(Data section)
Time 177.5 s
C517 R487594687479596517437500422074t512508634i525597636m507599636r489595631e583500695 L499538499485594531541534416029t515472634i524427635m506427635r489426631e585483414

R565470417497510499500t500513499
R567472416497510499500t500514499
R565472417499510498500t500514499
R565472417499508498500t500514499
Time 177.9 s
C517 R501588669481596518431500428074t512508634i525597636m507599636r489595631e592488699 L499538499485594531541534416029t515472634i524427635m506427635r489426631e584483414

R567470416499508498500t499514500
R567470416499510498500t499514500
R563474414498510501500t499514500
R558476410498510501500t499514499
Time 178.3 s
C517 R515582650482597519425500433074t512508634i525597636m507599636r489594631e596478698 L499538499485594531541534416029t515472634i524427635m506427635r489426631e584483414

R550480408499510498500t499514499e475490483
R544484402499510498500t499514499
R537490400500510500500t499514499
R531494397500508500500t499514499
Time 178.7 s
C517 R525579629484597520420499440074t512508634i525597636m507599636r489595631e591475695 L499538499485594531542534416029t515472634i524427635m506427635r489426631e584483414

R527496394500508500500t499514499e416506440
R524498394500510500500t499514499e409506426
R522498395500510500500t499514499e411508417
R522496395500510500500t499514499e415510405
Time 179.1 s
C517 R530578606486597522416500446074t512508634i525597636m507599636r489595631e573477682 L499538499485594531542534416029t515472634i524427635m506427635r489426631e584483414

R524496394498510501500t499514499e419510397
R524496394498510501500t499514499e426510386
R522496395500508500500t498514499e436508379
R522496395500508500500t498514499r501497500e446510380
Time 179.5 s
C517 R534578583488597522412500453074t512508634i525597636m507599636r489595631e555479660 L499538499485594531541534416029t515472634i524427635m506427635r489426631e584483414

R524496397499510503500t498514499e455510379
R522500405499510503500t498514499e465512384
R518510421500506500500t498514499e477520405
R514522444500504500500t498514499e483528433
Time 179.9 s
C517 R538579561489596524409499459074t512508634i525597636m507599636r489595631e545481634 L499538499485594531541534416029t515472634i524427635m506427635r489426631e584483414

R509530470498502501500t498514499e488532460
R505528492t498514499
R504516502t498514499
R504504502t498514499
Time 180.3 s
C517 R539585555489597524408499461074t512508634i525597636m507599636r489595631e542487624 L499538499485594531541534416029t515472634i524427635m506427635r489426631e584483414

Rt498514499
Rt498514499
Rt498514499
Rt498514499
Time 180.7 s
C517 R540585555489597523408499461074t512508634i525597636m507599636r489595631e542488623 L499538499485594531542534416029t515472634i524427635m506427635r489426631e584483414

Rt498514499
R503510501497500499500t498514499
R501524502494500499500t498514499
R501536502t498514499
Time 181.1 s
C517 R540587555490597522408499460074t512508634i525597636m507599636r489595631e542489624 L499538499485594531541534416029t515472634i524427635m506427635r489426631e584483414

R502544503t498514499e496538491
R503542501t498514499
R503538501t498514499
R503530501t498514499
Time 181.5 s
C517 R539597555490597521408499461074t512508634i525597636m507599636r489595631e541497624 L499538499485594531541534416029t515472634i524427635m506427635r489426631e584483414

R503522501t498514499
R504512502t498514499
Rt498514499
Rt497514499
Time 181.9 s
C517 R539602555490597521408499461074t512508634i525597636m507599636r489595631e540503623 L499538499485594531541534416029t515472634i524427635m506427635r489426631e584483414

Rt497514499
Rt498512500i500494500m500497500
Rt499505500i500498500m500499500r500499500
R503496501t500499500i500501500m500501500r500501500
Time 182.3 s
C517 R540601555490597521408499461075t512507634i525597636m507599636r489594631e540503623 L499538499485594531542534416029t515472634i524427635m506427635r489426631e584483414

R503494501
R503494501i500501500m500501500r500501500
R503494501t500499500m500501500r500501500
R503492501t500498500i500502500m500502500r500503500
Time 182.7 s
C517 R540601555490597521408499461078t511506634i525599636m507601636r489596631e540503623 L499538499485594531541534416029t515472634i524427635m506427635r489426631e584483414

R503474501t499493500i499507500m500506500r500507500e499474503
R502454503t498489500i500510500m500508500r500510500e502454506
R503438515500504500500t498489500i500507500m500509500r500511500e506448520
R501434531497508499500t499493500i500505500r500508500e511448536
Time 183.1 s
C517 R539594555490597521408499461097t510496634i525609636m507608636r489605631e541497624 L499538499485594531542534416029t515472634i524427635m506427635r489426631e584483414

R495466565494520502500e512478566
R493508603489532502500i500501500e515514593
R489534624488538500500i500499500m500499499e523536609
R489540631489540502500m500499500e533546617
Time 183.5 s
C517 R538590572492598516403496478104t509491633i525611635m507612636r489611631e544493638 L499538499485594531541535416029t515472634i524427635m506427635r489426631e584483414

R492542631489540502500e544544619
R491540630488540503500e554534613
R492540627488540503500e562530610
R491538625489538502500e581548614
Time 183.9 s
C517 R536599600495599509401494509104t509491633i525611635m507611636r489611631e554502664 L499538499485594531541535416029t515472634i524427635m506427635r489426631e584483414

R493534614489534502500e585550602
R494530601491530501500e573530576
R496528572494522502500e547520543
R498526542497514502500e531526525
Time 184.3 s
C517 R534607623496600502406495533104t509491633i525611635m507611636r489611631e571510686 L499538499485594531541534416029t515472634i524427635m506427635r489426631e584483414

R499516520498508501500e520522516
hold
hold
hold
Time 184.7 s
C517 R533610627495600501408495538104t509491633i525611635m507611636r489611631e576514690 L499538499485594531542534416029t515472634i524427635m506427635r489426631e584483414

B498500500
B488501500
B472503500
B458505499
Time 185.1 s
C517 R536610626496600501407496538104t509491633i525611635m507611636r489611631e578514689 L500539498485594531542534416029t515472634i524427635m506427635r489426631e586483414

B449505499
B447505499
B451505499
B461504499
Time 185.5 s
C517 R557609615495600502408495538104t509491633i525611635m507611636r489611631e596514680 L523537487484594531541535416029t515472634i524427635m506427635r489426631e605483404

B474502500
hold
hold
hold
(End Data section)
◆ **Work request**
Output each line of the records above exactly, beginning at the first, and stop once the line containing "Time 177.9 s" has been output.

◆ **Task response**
Time 177.5 s
C517 R487594687479596517437500422074t512508634i525597636m507599636r489595631e583500695 L499538499485594531541534416029t515472634i524427635m506427635r489426631e585483414

R565470417497510499500t500513499
R567472416497510499500t500514499
R565472417499510498500t500514499
R565472417499508498500t500514499
Time 177.9 s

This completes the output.